First, one must know men; second, one must love men; third, one must know The Way; in order to lead, for one can lead only over a road which is mapped by one's own experience. The love of men comes (1) from knowing men where they are —their problems and their possibilities; and (2) from loving our Lord and knowing Him sufficiently to be able to see His image in every man one meets. The Way one learns (1) by tradition; (2) by authority; (3) by the recorded experience of

other men; but most effectively and only in any realized sense, by having travelled it oneself. I know The Way a little by experience; much, by the first three means. I love our dear Lord, but up to date I have not known Him well enough to be able to see His image in every man I meet. I do not yet love men because I do not yet know men.

So instead of ending, my apprenticeship is just begun. But the task is clear, and please God, I shall launch into it with enthusiasm. Perhaps my Priesthood may go into abeyance again for a little while; probably, however, God will give me priestly opportunities that I never dreamed of. That is in His hands. What does matter is that by His help and counsel and encouragement, and by your prayers I am going to know men and love them before the War is over. I am going to seek now one of two positions for that purpose, (1) a little hut, where I shall be alone with a group of men wholly responsible for the whole service for them, or a subordinate position in a big hut, or (2) work with the troops in the trenches.
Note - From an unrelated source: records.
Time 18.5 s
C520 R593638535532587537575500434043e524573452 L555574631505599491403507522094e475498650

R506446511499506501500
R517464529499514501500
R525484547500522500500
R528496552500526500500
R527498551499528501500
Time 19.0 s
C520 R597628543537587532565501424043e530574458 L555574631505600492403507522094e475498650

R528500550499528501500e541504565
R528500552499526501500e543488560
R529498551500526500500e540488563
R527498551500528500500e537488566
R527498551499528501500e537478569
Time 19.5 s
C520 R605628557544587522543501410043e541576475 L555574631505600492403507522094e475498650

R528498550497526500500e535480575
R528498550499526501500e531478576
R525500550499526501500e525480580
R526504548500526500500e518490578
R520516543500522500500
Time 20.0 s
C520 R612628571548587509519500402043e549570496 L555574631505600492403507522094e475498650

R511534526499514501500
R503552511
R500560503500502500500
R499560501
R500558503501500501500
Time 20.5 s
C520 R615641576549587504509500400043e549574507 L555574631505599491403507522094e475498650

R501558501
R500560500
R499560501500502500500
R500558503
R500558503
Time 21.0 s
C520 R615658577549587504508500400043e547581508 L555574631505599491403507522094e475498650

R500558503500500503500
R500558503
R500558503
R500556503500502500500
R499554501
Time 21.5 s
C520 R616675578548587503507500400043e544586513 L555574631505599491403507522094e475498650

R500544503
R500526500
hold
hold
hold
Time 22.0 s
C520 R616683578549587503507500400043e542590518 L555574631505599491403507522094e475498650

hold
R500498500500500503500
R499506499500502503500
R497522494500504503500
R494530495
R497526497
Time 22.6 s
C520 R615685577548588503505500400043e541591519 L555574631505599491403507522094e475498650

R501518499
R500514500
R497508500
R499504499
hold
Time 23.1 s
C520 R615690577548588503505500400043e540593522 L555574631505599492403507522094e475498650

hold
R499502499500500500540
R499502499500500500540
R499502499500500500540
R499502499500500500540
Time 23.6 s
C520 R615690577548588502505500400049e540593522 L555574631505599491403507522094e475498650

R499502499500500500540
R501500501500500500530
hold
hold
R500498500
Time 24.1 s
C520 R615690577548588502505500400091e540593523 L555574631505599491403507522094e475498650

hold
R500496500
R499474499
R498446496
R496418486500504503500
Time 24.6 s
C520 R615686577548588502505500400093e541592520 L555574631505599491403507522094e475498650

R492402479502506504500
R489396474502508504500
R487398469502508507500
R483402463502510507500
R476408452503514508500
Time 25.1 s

I will leave it to the judgment of Mr. C and Mr. G. as to which will give me my best opportunity to know and love men.

My pencil has run down to a stub of wood; it is beginning to get too dark to see. Let me say good-by and thank you for being so patient through the meanderings of this letter. My only excuse for it is that it has been the guiding thread out of "the labyrinthine ways of mine soul."

The real front this time

A night of serving hot coffee and fresh water to hundreds of incoming men on this new American front. The second night on the kitchen shift, we cooked the stuff in the kitchen of the foyer and rushed it in a forch camion to our tables in the station shed where it was served. Just at dawn we looked out to where, over the horizon, the flickers like heat-lightning and the rolling thunder denoted the drum-fire barrage of a trench raid. It lasted just a short time and then, as it suddenly ceased, we knew that the nettoyers were busy cleaning up the captured bit of boche trench! Tomorrow I am to take the field,-my opportunity is coming,as the terms on which I was sent here are thoroughly understood. Will you not pray for me that I may be of some real use to these dear men of ours?